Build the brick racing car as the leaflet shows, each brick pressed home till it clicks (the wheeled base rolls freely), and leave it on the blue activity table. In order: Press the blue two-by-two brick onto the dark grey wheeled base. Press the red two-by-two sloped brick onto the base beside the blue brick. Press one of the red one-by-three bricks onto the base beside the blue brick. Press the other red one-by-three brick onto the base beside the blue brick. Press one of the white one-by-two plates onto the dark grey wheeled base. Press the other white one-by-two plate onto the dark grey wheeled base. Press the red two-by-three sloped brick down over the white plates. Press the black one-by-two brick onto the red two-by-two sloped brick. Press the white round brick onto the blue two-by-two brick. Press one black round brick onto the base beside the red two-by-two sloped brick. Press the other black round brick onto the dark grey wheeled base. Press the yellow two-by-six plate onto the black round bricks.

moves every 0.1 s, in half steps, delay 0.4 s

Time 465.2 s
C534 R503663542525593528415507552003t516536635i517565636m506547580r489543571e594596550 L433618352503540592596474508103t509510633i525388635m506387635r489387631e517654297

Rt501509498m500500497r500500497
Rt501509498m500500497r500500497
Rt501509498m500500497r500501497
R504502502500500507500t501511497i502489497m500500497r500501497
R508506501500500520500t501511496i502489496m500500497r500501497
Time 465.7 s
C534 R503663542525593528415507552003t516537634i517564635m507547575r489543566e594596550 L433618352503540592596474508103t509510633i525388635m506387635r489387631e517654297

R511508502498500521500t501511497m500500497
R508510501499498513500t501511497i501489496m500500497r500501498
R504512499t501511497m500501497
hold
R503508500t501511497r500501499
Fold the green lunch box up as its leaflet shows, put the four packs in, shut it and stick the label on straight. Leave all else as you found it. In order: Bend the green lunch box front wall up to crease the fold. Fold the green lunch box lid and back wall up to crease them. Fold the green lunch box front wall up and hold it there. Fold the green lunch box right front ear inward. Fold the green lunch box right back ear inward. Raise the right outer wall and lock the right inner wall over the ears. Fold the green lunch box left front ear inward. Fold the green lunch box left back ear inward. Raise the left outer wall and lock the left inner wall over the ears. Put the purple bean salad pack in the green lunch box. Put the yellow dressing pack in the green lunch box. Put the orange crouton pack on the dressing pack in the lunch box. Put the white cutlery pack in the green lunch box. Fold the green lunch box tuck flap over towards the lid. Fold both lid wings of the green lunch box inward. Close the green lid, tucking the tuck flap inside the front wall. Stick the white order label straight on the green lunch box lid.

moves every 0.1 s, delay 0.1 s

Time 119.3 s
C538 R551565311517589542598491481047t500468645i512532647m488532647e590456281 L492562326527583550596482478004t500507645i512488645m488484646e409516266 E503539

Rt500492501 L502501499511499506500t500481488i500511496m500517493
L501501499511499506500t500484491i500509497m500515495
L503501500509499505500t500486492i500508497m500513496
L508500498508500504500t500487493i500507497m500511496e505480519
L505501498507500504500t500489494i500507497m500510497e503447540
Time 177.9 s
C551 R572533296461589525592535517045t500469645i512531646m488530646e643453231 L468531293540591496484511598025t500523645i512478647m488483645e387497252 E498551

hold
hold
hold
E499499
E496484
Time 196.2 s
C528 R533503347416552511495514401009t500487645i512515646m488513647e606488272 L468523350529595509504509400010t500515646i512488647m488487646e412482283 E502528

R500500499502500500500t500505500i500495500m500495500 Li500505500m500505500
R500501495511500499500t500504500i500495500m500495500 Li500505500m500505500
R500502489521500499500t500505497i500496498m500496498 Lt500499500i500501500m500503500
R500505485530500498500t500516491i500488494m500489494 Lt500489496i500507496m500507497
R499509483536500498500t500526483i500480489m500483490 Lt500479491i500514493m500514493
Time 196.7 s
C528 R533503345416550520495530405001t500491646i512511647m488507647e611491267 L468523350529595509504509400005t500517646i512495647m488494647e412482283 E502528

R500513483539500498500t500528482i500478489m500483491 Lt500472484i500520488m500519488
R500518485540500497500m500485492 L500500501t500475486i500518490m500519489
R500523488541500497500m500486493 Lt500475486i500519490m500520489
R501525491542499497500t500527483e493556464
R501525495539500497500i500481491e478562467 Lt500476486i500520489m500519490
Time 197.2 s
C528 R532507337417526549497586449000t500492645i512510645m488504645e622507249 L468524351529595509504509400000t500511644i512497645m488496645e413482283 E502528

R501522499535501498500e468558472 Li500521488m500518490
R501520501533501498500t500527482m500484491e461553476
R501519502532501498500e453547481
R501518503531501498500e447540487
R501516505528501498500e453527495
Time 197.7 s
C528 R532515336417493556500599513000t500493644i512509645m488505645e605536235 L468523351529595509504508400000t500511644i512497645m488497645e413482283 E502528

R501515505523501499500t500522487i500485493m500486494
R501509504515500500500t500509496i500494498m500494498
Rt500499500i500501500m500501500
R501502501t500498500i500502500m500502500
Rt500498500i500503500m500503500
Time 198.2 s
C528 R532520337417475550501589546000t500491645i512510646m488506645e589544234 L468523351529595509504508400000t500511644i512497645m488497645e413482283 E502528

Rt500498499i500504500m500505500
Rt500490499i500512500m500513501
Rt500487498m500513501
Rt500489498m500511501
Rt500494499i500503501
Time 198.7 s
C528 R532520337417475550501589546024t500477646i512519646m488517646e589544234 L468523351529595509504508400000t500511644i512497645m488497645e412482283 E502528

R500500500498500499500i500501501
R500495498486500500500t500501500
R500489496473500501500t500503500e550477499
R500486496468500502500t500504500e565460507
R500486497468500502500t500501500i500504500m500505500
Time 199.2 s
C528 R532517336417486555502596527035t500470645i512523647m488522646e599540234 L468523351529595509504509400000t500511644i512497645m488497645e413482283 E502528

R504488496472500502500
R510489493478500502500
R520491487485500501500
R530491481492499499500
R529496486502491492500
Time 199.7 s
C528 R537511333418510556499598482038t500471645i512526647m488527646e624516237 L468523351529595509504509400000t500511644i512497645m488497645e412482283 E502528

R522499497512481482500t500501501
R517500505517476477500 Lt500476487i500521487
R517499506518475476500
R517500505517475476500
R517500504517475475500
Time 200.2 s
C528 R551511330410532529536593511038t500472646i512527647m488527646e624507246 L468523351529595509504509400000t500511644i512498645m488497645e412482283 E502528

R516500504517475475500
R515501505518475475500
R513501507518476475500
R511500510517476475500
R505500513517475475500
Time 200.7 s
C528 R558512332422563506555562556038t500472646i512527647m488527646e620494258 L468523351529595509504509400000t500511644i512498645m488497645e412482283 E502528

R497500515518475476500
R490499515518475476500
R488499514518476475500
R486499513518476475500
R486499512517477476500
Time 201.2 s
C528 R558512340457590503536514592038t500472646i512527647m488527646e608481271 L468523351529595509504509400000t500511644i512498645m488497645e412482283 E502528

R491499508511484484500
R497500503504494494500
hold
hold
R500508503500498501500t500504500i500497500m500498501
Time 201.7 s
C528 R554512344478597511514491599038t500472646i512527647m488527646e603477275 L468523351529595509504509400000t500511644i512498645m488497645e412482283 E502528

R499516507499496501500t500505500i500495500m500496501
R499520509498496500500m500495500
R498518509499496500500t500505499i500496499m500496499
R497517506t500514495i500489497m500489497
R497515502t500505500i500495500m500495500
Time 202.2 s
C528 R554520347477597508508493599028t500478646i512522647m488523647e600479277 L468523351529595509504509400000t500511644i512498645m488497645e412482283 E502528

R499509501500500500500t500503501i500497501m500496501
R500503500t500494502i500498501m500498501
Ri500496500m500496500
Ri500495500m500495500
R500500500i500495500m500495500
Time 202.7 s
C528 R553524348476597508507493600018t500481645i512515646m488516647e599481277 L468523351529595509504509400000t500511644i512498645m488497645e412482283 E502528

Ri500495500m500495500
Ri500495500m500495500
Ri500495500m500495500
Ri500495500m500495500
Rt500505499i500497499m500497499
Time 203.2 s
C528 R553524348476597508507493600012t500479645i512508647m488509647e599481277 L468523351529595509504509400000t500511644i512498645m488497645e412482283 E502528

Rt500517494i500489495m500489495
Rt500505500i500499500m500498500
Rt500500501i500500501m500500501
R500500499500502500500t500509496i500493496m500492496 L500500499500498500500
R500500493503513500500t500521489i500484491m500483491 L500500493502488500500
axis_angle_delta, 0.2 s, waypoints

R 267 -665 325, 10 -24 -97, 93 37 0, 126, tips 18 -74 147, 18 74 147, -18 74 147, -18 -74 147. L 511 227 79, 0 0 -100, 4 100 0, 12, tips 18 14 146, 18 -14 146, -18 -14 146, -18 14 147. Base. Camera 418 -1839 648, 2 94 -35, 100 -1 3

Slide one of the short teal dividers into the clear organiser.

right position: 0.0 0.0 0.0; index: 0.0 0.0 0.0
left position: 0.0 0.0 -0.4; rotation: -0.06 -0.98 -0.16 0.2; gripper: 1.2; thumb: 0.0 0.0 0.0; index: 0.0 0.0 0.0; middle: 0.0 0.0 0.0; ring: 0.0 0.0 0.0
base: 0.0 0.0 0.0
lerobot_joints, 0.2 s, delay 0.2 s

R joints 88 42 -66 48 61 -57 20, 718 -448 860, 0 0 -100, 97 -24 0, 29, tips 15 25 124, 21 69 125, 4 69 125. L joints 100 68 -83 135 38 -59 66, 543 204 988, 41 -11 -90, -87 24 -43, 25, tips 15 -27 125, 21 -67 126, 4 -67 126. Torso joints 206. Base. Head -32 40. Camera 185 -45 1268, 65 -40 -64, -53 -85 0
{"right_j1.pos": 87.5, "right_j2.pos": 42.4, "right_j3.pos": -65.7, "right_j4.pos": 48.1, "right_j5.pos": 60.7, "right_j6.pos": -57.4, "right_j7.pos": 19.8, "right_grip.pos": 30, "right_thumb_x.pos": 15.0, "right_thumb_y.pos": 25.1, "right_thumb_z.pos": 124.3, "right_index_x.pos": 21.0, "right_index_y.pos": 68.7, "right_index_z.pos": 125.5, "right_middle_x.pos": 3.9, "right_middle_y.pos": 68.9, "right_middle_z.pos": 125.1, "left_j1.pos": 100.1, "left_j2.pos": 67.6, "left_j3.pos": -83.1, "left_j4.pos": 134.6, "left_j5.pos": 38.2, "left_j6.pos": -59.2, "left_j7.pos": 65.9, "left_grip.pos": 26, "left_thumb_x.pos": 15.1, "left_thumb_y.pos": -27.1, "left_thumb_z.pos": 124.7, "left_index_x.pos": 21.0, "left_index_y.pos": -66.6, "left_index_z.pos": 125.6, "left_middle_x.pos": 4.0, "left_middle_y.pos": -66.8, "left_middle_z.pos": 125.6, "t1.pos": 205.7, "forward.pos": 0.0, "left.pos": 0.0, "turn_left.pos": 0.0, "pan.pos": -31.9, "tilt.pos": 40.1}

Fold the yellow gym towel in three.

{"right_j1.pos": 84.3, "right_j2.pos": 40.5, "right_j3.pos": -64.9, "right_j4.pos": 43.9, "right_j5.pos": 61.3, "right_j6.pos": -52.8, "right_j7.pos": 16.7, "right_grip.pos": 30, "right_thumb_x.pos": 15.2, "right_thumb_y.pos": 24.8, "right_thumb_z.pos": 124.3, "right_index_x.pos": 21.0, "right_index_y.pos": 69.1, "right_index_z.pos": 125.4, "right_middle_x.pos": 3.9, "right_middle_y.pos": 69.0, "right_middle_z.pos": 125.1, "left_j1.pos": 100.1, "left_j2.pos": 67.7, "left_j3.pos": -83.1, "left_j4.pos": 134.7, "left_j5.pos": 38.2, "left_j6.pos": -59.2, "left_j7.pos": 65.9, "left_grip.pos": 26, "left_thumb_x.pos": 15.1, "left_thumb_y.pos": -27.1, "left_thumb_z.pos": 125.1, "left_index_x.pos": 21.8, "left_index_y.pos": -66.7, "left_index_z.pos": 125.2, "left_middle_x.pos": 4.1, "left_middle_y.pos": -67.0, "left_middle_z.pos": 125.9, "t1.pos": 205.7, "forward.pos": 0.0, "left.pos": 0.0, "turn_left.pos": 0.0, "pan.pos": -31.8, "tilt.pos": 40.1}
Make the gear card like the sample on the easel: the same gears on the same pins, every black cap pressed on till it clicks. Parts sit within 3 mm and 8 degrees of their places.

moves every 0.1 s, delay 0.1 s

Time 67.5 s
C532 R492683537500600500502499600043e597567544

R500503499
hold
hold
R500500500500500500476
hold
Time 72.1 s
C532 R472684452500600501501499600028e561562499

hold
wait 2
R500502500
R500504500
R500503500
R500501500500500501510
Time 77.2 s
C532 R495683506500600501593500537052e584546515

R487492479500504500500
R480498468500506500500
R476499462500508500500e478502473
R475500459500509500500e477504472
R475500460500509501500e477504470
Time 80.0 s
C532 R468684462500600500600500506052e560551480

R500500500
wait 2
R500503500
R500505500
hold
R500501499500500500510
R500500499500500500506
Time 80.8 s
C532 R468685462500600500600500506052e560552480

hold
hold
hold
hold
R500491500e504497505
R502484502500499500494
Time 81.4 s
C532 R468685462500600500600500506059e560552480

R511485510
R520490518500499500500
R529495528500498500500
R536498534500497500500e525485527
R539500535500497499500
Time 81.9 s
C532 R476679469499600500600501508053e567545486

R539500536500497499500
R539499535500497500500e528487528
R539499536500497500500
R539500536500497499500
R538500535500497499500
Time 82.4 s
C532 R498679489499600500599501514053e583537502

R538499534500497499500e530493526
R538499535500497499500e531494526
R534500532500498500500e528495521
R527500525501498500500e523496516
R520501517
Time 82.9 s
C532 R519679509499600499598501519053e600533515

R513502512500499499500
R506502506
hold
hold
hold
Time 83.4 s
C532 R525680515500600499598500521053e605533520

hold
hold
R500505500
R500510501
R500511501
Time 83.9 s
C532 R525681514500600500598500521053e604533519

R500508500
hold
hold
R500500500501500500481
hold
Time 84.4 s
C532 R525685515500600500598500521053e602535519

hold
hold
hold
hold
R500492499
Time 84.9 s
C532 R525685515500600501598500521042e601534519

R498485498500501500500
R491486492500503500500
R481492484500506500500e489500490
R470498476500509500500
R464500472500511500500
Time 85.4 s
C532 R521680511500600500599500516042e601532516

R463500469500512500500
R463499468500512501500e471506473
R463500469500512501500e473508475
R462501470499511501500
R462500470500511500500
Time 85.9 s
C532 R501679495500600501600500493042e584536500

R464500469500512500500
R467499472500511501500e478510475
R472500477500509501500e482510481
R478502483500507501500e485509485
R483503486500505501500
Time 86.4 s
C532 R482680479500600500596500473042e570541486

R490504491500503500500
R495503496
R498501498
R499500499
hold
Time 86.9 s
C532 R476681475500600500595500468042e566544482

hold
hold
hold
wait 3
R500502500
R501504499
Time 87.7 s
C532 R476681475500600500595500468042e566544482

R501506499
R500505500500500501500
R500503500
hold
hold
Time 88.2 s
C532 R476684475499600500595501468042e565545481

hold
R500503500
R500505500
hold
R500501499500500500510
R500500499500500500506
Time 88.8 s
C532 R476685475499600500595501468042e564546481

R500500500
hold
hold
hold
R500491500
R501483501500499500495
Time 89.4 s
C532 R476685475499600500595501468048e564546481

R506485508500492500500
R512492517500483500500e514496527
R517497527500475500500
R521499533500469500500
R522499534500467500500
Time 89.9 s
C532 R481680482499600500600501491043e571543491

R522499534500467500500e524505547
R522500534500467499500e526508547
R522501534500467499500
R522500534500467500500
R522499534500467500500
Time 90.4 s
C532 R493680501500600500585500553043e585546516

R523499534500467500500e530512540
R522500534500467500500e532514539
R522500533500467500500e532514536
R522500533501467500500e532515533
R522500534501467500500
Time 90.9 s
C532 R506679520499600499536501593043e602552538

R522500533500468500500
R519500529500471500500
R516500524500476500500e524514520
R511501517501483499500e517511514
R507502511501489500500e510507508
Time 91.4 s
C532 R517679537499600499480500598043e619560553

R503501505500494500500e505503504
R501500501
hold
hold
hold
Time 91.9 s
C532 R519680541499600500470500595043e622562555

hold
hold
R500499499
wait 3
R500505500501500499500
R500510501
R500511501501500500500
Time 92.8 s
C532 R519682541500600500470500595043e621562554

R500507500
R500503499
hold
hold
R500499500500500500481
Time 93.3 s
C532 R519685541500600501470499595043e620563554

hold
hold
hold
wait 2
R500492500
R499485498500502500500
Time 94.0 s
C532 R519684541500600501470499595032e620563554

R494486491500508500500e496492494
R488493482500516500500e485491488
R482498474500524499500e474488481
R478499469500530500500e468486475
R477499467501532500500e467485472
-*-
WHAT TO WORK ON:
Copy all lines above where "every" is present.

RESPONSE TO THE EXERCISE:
moves every 0.1 s, in half steps, delay 0.4 s
moves every 0.1 s, delay 0.1 s
Make the gear card like the sample on the easel: the same gears on the same pins, every black cap pressed on till it clicks. Parts sit within 3 mm and 8 degrees of their places.
moves every 0.1 s, delay 0.1 s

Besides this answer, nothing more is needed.